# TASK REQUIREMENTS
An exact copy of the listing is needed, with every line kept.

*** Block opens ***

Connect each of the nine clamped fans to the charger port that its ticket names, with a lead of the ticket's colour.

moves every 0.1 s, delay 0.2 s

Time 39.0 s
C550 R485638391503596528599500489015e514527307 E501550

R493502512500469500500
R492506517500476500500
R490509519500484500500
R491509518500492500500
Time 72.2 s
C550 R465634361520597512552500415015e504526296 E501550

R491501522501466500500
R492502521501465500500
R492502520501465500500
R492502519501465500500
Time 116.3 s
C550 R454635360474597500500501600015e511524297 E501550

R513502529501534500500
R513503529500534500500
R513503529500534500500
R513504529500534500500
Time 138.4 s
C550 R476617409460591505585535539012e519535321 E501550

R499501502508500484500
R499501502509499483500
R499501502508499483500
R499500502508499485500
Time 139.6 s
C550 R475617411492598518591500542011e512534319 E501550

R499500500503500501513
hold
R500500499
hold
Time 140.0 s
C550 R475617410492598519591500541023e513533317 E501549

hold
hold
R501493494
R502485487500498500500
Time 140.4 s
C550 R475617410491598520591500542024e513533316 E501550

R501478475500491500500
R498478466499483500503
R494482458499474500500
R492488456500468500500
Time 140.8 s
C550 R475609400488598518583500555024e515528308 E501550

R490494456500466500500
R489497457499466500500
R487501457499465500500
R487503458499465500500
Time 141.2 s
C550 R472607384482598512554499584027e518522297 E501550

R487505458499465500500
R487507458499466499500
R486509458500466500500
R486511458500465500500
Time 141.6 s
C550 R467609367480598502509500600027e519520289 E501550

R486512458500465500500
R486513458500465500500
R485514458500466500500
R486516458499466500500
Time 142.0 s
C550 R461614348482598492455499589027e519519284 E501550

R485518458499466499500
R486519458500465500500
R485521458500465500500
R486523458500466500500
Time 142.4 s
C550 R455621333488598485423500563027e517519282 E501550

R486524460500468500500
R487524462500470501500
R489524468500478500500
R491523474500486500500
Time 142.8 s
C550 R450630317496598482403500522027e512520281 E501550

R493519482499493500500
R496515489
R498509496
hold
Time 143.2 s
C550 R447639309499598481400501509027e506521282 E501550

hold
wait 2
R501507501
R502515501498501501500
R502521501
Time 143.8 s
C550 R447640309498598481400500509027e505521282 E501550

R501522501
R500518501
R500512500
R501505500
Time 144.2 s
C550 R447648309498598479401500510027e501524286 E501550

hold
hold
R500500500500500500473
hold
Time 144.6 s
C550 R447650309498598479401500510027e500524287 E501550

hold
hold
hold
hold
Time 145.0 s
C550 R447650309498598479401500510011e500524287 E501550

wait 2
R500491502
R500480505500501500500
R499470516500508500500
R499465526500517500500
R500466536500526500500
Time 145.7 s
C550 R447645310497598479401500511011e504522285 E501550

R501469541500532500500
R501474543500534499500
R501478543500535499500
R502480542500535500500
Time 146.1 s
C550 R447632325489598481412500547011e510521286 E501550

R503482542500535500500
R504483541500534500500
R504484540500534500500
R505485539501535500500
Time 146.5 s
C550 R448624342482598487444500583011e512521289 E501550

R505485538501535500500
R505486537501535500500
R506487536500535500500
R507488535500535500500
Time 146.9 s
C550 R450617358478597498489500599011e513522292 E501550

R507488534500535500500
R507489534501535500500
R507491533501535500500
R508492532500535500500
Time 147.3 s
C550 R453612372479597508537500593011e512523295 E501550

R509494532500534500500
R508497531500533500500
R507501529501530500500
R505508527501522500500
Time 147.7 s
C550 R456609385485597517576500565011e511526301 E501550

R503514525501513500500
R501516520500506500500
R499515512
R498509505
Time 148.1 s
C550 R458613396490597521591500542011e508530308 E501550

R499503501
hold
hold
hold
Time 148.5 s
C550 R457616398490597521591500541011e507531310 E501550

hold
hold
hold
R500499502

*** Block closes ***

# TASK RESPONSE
Connect each of the nine clamped fans to the charger port that its ticket names, with a lead of the ticket's colour.

moves every 0.1 s, delay 0.2 s

Time 39.0 s
C550 R485638391503596528599500489015e514527307 E501550

R493502512500469500500
R492506517500476500500
R490509519500484500500
R491509518500492500500
Time 72.2 s
C550 R465634361520597512552500415015e504526296 E501550

R491501522501466500500
R492502521501465500500
R492502520501465500500
R492502519501465500500
Time 116.3 s
C550 R454635360474597500500501600015e511524297 E501550

R513502529501534500500
R513503529500534500500
R513503529500534500500
R513504529500534500500
Time 138.4 s
C550 R476617409460591505585535539012e519535321 E501550

R499501502508500484500
R499501502509499483500
R499501502508499483500
R499500502508499485500
Time 139.6 s
C550 R475617411492598518591500542011e512534319 E501550

R499500500503500501513
hold
R500500499
hold
Time 140.0 s
C550 R475617410492598519591500541023e513533317 E501549

hold
hold
R501493494
R502485487500498500500
Time 140.4 s
C550 R475617410491598520591500542024e513533316 E501550

R501478475500491500500
R498478466499483500503
R494482458499474500500
R492488456500468500500
Time 140.8 s
C550 R475609400488598518583500555024e515528308 E501550

R490494456500466500500
R489497457499466500500
R487501457499465500500
R487503458499465500500
Time 141.2 s
C550 R472607384482598512554499584027e518522297 E501550

R487505458499465500500
R487507458499466499500
R486509458500466500500
R486511458500465500500
Time 141.6 s
C550 R467609367480598502509500600027e519520289 E501550

R486512458500465500500
R486513458500465500500
R485514458500466500500
R486516458499466500500
Time 142.0 s
C550 R461614348482598492455499589027e519519284 E501550

R485518458499466499500
R486519458500465500500
R485521458500465500500
R486523458500466500500
Time 142.4 s
C550 R455621333488598485423500563027e517519282 E501550

R486524460500468500500
R487524462500470501500
R489524468500478500500
R491523474500486500500
Time 142.8 s
C550 R450630317496598482403500522027e512520281 E501550

R493519482499493500500
R496515489
R498509496
hold
Time 143.2 s
C550 R447639309499598481400501509027e506521282 E501550

hold
wait 2
R501507501
R502515501498501501500
R502521501
Time 143.8 s
C550 R447640309498598481400500509027e505521282 E501550

R501522501
R500518501
R500512500
R501505500
Time 144.2 s
C550 R447648309498598479401500510027e501524286 E501550

hold
hold
R500500500500500500473
hold
Time 144.6 s
C550 R447650309498598479401500510027e500524287 E501550

hold
hold
hold
hold
Time 145.0 s
C550 R447650309498598479401500510011e500524287 E501550

wait 2
R500491502
R500480505500501500500
R499470516500508500500
R499465526500517500500
R500466536500526500500
Time 145.7 s
C550 R447645310497598479401500511011e504522285 E501550

R501469541500532500500
R501474543500534499500
R501478543500535499500
R502480542500535500500
Time 146.1 s
C550 R447632325489598481412500547011e510521286 E501550

R503482542500535500500
R504483541500534500500
R504484540500534500500
R505485539501535500500
Time 146.5 s
C550 R448624342482598487444500583011e512521289 E501550

R505485538501535500500
R505486537501535500500
R506487536500535500500
R507488535500535500500
Time 146.9 s
C550 R450617358478597498489500599011e513522292 E501550

R507488534500535500500
R507489534501535500500
R507491533501535500500
R508492532500535500500
Time 147.3 s
C550 R453612372479597508537500593011e512523295 E501550

R509494532500534500500
R508497531500533500500
R507501529501530500500
R505508527501522500500
Time 147.7 s
C550 R456609385485597517576500565011e511526301 E501550

R503514525501513500500
R501516520500506500500
R499515512
R498509505
Time 148.1 s
C550 R458613396490597521591500542011e508530308 E501550

R499503501
hold
hold
hold
Time 148.5 s
C550 R457616398490597521591500541011e507531310 E501550

hold
hold
hold
R500499502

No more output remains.